Plus, the probabilistic models GenSQL utilizes are auditable, so people can see which data the model uses for decision-making. In addition, these models provide measures of calibrated uncertainty along with each answer.
For instance, with this calibrated uncertainty, if one queries the model for predicted outcomes of different cancer treatments for a patient from a minority group that is underrepresented in the dataset, GenSQL would tell the user that it is uncertain, and how uncertain it is, rather than overconfidently advocating for the wrong treatment.
Faster and more accurate results
To evaluate GenSQL, the researchers compared their system to popular baseline methods that use neural networks. GenSQL was between 1.7 and 6.8 times faster than these approaches, executing most queries in a few milliseconds while providing more accurate results.
They also applied GenSQL in two case studies: one in which the system identified mislabeled clinical trial data and the other in which it generated accurate synthetic data that captured complex relationships in genomics.

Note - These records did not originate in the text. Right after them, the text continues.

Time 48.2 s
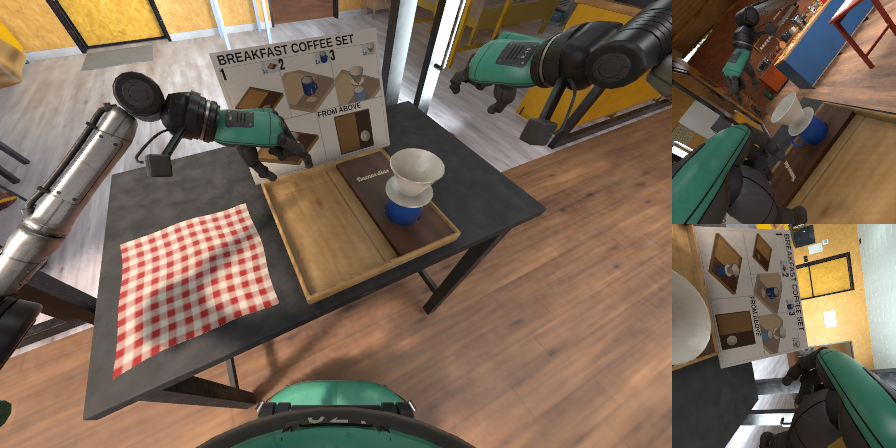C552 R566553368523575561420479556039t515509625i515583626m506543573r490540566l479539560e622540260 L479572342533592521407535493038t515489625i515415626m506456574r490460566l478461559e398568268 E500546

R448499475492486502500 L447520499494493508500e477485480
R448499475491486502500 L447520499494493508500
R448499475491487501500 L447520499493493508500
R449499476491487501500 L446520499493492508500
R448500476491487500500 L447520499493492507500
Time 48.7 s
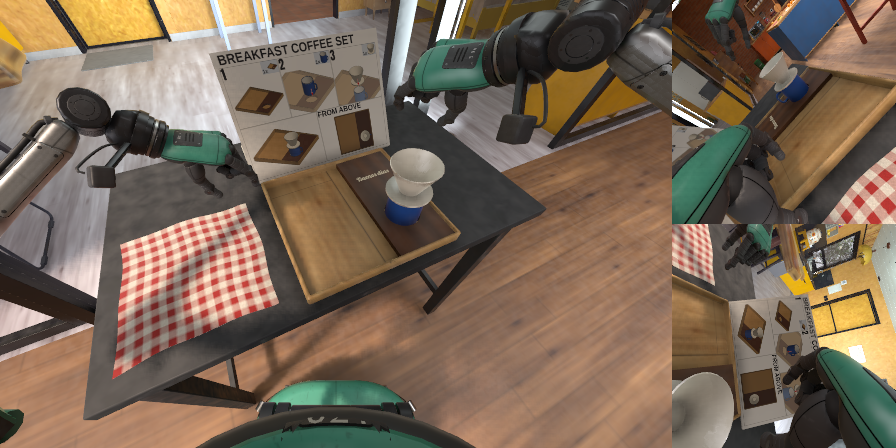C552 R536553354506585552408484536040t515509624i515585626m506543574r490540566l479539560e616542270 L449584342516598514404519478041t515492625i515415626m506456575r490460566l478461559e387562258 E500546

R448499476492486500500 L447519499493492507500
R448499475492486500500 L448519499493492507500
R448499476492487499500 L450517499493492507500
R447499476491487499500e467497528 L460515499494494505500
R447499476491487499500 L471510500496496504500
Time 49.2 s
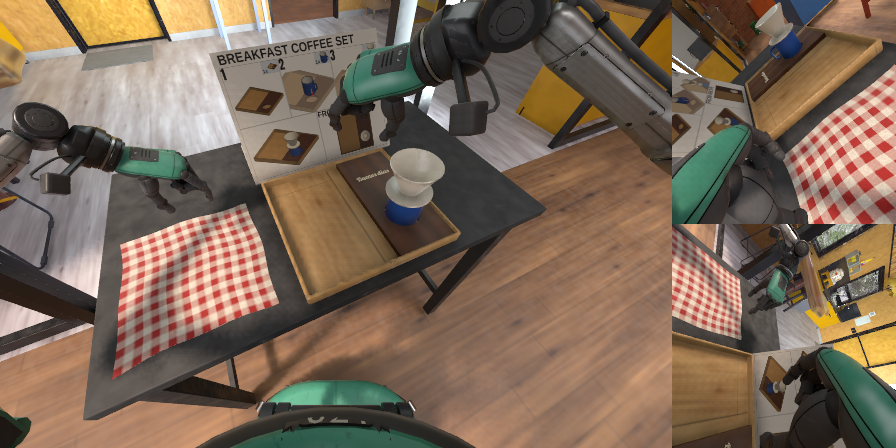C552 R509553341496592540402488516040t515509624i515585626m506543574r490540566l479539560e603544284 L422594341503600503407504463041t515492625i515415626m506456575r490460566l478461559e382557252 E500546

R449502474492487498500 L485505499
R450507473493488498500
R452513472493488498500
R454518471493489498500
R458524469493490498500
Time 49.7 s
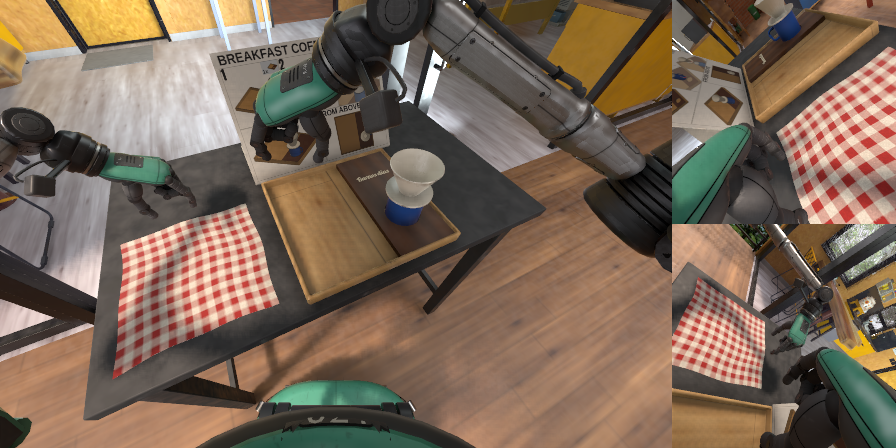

Next, the researchers want to apply GenSQL more broadly to conduct largescale modeling of human populations. With GenSQL, they can generate synthetic data to draw inferences about things like health and salary while controlling what information is used in the analysis.
They also want to make GenSQL easier to use and more powerful by adding new optimizations and automation to the system. In the long run, the researchers want to enable users to make natural language queries in GenSQL. Their goal is to eventually develop a ChatGPT-like AI expert one could talk to about any database, which grounds its answers using GenSQL queries.
This research is funded, in part, by the Defense Advanced Research Projects Agency (DARPA), Google, and the Siegel Family Foundation.